Illya,

For testing, I setup a rule which allowed all traffic from 192.168.1.1-255 to reach 192.168.3.1.255.  I was able to ping 192.168.3.100, but not reach it with an app.

Can you direct me to a resource to gain a better understanding of the nuances of access rules?

Also, how do access rules interact with interVLAN routing (if they do).

Thank you.

What do you mean by "not able to reach it with an app?  If you go to port management>VLAN Membership you can enable Device Management on one or all VLAN and then access a web interface for each VLAN IP which I believe is the SVI (switch virtual interface).  

Access lists between VLAN again makes sure you enable VLANs on the membership page and then enable Inter VLAN routing in the table for each VLAN.  I just did a little testing and if I enabled inter vlan routing on VLAN 8 but not on VLAN 1 and I can ping an IP on VLAN 8 from 1 but I can't ping from a device on VLAN 8 to a device on 1.  So if you want strictly one way traffic this might work for you.  Note that if you enable inter vlan routing it works immediately but it seems if your disable it you need to restart the router for that change to take affect.

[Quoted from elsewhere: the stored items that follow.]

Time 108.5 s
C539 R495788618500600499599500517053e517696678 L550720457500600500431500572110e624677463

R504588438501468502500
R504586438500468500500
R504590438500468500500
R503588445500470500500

Now if you want traffic to flow both ways you'll need inter vlan routing enable on both or all vlans and then in your access lists you can deny all traffic from one lan to another in both direction and then allow in other entries specifically for what protocols you want to pass.  I believe you'll need to put any allows before the deny all.  Packets will take the first open door they come to in the access list so if you have a deny all follow by an allow all I think packets will knock on the deny door first, get no answer and then knock on the allow door who will let them in.  I could be wrong but to me that would be the logical way run an access list, check every door for permission to enter instead of the first door that doesn't like you shoots and kills you although a deny all might be an immediate death sentence.  

I tried enabling interVLAN routing on VLAN3 and I'm unable to ping it from VLAN1.

When I add an access rule I am able to ping VLAN3 from VLAN1 with interVLAN routing disabled on all VLANs.  So it's not clear to me what interVLAN routing is enabling.

While I can ping VLAN3, an app on VLAN1 which is scanning for a device connected on VLAN3, does not find it.  Is it possible this is because the subnet mask for the devices on VLAN1 is 255.255.255.0 so the scan is only looking at VLAN1?  I've tried masks of 255.255.192.0 and 255.255.128.0 and they don't seem to make a difference.

I'm just a small business without an IT guy trying to have a secure network.  I've paid for a Cisco support contract.  Any help is appreciated.

Broadcasts are typical restricted to their vlans widening your net mask might help but I’ce never tried.  When you disabled your intervlan routing did you restart the router.  It seems like when you enable the router rewrites the routing tables immediately but when you disable them they don’t disable rewirite those tables until you restart.  Did you enable it on both vlans?  If your trying to do broadcasts or discovery across vlans you might need layer 3 switches and the features they offer.  I haven’t been able to do SSDP across vlans on the RV325 so I keep my iPads on the same vlan with the devices are that need to be discovered on a small subnet 255.255.255.192 and all other static devices that I want to access with out discovery on the other vlans to minimize and separate my broadcast domains.

I just did some tests and I've found that I don't need to restart the router at all.  My earlier problems were pinging the VLAN SVI 192.168.1.1, 192.168.20.1 or 192.168.30.1 as opposed to clients on those vlans. When I ping a client disabling or enabling inter vlan routing is instant affected when I click save.  

FYI, most true IT people will say VLANs are for security but to minimize and isolate broadcast domains but for regular folks like ourselves who aren't worried about the full weight of the the Russian IT department cracking our networks VLANs are a decent layer of security too.  Security through obscurity does work to some extent although saying that could put me in front of an IT firing squad.